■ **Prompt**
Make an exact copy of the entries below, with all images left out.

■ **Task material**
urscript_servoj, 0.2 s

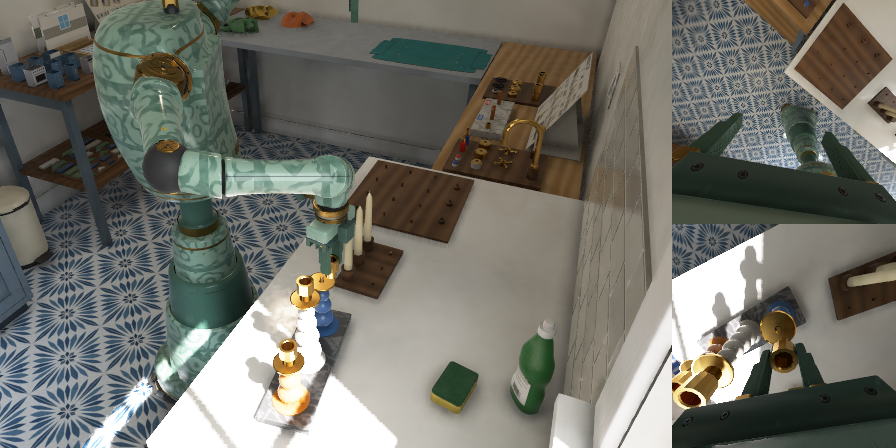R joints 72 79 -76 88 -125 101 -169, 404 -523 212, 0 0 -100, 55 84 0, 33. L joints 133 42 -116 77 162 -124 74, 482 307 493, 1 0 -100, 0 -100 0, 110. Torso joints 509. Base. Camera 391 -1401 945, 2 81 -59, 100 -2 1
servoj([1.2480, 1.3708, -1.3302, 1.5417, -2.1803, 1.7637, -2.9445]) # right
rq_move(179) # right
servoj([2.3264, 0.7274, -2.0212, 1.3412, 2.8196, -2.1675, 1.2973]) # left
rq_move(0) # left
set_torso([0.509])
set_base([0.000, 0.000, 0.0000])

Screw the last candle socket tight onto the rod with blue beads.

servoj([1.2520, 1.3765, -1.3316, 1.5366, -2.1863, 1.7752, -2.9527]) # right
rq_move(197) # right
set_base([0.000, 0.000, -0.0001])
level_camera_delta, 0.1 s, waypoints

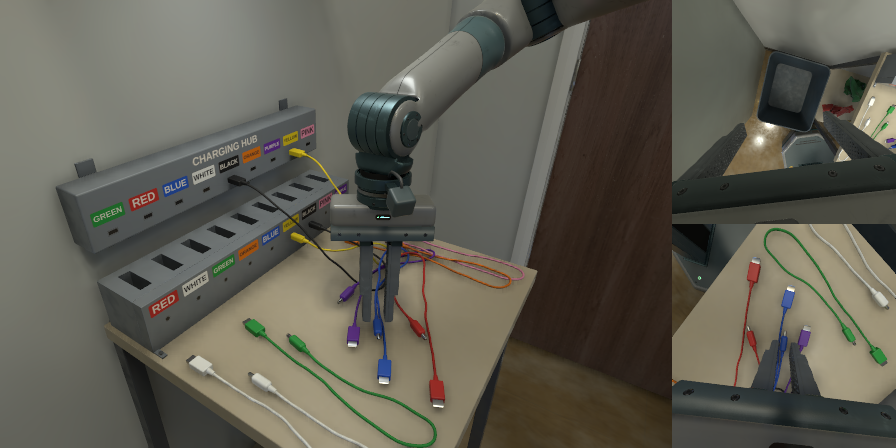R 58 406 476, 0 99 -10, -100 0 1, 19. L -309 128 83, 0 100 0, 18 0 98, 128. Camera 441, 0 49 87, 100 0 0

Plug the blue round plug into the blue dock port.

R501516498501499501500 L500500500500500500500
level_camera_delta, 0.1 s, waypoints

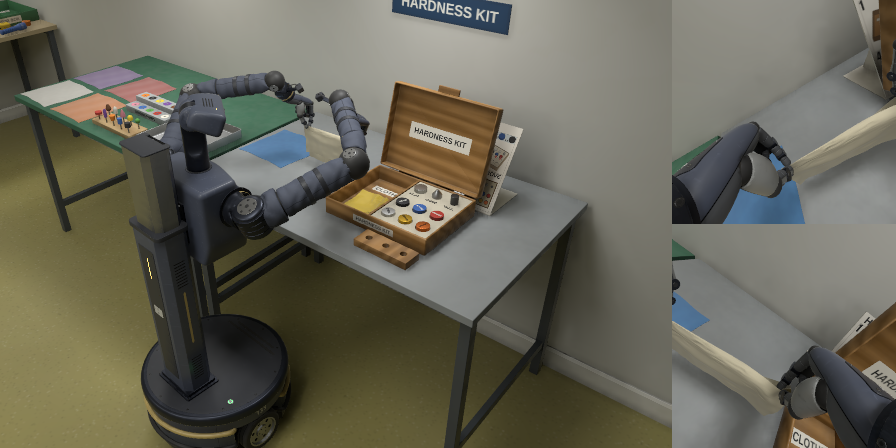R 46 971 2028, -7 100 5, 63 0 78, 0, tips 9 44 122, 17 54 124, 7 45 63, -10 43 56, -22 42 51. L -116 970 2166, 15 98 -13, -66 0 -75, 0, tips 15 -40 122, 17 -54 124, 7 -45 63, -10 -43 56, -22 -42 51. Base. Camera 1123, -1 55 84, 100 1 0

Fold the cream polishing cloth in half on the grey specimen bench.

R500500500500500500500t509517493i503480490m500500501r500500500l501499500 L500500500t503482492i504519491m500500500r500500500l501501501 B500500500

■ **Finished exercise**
urscript_servoj, 0.2 s

R joints 72 79 -76 88 -125 101 -169, 404 -523 212, 0 0 -100, 55 84 0, 33. L joints 133 42 -116 77 162 -124 74, 482 307 493, 1 0 -100, 0 -100 0, 110. Torso joints 509. Base. Camera 391 -1401 945, 2 81 -59, 100 -2 1
servoj([1.2480, 1.3708, -1.3302, 1.5417, -2.1803, 1.7637, -2.9445]) # right
rq_move(179) # right
servoj([2.3264, 0.7274, -2.0212, 1.3412, 2.8196, -2.1675, 1.2973]) # left
rq_move(0) # left
set_torso([0.509])
set_base([0.000, 0.000, 0.0000])

Screw the last candle socket tight onto the rod with blue beads.

servoj([1.2520, 1.3765, -1.3316, 1.5366, -2.1863, 1.7752, -2.9527]) # right
rq_move(197) # right
set_base([0.000, 0.000, -0.0001])
level_camera_delta, 0.1 s, waypoints

R 58 406 476, 0 99 -10, -100 0 1, 19. L -309 128 83, 0 100 0, 18 0 98, 128. Camera 441, 0 49 87, 100 0 0

Plug the blue round plug into the blue dock port.

R501516498501499501500 L500500500500500500500
level_camera_delta, 0.1 s, waypoints

R 46 971 2028, -7 100 5, 63 0 78, 0, tips 9 44 122, 17 54 124, 7 45 63, -10 43 56, -22 42 51. L -116 970 2166, 15 98 -13, -66 0 -75, 0, tips 15 -40 122, 17 -54 124, 7 -45 63, -10 -43 56, -22 -42 51. Base. Camera 1123, -1 55 84, 100 1 0

Fold the cream polishing cloth in half on the grey specimen bench.

R500500500500500500500t509517493i503480490m500500501r500500500l501499500 L500500500t503482492i504519491m500500500r500500500l501501501 B500500500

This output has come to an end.